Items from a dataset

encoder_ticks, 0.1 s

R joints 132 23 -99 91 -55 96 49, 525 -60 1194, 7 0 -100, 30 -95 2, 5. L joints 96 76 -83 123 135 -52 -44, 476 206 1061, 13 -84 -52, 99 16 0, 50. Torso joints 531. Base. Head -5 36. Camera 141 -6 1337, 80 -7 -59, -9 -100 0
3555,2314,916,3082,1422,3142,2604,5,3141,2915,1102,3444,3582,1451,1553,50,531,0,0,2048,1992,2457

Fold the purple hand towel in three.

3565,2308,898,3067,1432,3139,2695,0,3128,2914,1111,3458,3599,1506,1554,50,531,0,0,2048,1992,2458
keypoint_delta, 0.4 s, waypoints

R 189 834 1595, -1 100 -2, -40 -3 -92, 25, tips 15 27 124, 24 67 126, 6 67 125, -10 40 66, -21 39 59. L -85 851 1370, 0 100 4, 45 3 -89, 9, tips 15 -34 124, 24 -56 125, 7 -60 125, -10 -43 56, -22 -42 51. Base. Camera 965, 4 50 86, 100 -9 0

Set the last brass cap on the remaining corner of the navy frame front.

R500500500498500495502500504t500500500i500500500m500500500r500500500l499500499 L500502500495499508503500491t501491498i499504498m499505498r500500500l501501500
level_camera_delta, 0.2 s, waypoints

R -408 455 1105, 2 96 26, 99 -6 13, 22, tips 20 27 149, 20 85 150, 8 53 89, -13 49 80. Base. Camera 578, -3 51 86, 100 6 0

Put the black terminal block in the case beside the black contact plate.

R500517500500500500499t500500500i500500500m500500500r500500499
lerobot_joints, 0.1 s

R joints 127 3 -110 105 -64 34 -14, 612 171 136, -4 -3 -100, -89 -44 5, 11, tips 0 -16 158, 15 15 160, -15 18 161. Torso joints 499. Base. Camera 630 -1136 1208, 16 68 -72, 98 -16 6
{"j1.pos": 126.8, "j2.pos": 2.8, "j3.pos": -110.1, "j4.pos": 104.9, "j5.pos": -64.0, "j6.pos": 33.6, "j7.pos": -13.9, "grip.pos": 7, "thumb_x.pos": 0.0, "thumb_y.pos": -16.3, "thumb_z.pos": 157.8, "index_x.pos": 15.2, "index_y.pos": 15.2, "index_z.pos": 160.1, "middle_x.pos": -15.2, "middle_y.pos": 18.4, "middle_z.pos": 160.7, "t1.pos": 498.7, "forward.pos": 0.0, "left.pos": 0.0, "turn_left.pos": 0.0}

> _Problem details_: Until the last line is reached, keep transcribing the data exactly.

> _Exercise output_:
encoder_ticks, 0.1 s

R joints 132 23 -99 91 -55 96 49, 525 -60 1194, 7 0 -100, 30 -95 2, 5. L joints 96 76 -83 123 135 -52 -44, 476 206 1061, 13 -84 -52, 99 16 0, 50. Torso joints 531. Base. Head -5 36. Camera 141 -6 1337, 80 -7 -59, -9 -100 0
3555,2314,916,3082,1422,3142,2604,5,3141,2915,1102,3444,3582,1451,1553,50,531,0,0,2048,1992,2457

Fold the purple hand towel in three.

3565,2308,898,3067,1432,3139,2695,0,3128,2914,1111,3458,3599,1506,1554,50,531,0,0,2048,1992,2458
keypoint_delta, 0.4 s, waypoints

R 189 834 1595, -1 100 -2, -40 -3 -92, 25, tips 15 27 124, 24 67 126, 6 67 125, -10 40 66, -21 39 59. L -85 851 1370, 0 100 4, 45 3 -89, 9, tips 15 -34 124, 24 -56 125, 7 -60 125, -10 -43 56, -22 -42 51. Base. Camera 965, 4 50 86, 100 -9 0

Set the last brass cap on the remaining corner of the navy frame front.

R500500500498500495502500504t500500500i500500500m500500500r500500500l499500499 L500502500495499508503500491t501491498i499504498m499505498r500500500l501501500
level_camera_delta, 0.2 s, waypoints

R -408 455 1105, 2 96 26, 99 -6 13, 22, tips 20 27 149, 20 85 150, 8 53 89, -13 49 80. Base. Camera 578, -3 51 86, 100 6 0

Put the black terminal block in the case beside the black contact plate.

R500517500500500500499t500500500i500500500m500500500r500500499
lerobot_joints, 0.1 s

R joints 127 3 -110 105 -64 34 -14, 612 171 136, -4 -3 -100, -89 -44 5, 11, tips 0 -16 158, 15 15 160, -15 18 161. Torso joints 499. Base. Camera 630 -1136 1208, 16 68 -72, 98 -16 6
{"j1.pos": 126.8, "j2.pos": 2.8, "j3.pos": -110.1, "j4.pos": 104.9, "j5.pos": -64.0, "j6.pos": 33.6, "j7.pos": -13.9, "grip.pos": 7, "thumb_x.pos": 0.0, "thumb_y.pos": -16.3, "thumb_z.pos": 157.8, "index_x.pos": 15.2, "index_y.pos": 15.2, "index_z.pos": 160.1, "middle_x.pos": -15.2, "middle_y.pos": 18.4, "middle_z.pos": 160.7, "t1.pos": 498.7, "forward.pos": 0.0, "left.pos": 0.0, "turn_left.pos": 0.0}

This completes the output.